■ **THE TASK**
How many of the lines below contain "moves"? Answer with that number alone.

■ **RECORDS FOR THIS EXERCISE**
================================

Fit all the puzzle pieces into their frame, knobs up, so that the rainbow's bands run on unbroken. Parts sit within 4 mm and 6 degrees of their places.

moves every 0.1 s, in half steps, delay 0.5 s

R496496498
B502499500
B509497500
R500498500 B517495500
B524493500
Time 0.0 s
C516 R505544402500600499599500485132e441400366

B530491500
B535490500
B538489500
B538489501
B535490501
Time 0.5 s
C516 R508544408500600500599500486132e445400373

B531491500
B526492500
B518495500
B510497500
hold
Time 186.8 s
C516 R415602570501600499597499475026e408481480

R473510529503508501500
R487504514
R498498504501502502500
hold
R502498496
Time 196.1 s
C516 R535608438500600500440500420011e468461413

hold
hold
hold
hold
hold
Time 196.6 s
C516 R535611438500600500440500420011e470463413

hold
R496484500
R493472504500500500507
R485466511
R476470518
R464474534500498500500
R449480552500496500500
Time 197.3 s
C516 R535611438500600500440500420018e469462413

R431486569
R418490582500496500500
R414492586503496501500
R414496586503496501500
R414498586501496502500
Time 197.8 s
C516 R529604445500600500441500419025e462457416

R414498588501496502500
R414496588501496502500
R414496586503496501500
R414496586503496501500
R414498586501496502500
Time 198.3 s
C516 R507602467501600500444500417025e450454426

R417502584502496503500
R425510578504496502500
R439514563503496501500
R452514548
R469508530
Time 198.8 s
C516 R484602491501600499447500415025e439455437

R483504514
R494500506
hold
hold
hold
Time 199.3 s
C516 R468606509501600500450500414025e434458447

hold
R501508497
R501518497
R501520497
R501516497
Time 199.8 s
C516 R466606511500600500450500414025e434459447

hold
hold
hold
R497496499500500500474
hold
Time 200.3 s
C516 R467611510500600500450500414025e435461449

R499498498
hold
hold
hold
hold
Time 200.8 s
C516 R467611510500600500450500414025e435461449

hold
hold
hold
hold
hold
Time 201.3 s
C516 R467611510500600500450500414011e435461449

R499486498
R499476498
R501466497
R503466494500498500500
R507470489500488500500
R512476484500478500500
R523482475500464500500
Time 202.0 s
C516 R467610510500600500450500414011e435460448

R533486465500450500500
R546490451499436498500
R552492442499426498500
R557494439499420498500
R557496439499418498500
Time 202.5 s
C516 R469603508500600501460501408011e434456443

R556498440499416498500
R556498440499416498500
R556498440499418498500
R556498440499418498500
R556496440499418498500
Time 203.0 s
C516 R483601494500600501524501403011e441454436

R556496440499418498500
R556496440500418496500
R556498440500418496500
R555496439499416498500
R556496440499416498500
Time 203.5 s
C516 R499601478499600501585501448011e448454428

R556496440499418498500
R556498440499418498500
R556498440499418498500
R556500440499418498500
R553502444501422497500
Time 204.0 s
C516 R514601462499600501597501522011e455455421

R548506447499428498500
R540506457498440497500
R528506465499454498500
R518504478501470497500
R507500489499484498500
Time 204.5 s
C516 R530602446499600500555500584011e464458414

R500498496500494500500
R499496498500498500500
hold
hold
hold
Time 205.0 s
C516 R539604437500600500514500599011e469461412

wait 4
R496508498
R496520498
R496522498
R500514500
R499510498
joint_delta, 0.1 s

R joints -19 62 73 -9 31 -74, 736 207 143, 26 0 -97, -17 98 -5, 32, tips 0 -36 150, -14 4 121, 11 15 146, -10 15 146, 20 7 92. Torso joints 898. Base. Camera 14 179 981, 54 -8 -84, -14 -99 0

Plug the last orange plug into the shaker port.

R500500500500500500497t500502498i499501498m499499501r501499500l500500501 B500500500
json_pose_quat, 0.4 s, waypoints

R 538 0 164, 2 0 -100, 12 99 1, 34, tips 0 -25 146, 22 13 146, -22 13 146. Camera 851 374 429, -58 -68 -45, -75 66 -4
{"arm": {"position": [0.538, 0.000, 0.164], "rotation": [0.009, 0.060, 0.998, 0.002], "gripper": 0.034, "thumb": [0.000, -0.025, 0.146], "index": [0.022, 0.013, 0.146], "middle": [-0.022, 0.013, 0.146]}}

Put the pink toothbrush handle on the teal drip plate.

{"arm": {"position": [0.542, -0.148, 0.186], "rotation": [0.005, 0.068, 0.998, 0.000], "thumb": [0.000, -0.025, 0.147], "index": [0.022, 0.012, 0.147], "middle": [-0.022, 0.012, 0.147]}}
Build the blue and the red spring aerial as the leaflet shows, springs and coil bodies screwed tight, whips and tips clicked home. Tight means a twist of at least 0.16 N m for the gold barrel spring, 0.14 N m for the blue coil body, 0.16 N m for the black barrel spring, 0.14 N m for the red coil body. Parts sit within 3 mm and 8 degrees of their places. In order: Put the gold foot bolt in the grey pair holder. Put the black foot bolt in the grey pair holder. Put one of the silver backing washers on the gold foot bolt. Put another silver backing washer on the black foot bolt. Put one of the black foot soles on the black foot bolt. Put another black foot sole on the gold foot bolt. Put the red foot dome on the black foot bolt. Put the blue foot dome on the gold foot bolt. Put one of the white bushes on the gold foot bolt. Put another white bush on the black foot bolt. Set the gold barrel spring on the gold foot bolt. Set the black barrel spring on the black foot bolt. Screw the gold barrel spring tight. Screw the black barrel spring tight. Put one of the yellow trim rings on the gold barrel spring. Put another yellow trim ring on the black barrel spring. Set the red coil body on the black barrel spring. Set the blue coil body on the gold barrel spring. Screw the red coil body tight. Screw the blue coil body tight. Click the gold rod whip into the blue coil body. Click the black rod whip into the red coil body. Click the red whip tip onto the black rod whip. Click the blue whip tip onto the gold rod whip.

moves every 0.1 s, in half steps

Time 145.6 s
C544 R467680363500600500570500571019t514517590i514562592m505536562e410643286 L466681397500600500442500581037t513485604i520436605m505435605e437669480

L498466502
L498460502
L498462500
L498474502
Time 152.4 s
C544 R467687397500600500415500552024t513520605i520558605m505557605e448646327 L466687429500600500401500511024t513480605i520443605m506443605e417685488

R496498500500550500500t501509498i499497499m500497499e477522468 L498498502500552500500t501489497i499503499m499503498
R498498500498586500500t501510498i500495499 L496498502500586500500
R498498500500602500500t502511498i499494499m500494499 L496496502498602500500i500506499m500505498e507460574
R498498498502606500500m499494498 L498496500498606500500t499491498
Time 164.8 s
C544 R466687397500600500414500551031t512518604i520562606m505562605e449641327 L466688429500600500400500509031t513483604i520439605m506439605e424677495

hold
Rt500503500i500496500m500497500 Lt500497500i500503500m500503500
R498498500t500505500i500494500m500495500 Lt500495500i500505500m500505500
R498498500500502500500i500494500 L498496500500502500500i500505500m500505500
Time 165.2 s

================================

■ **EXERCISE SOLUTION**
2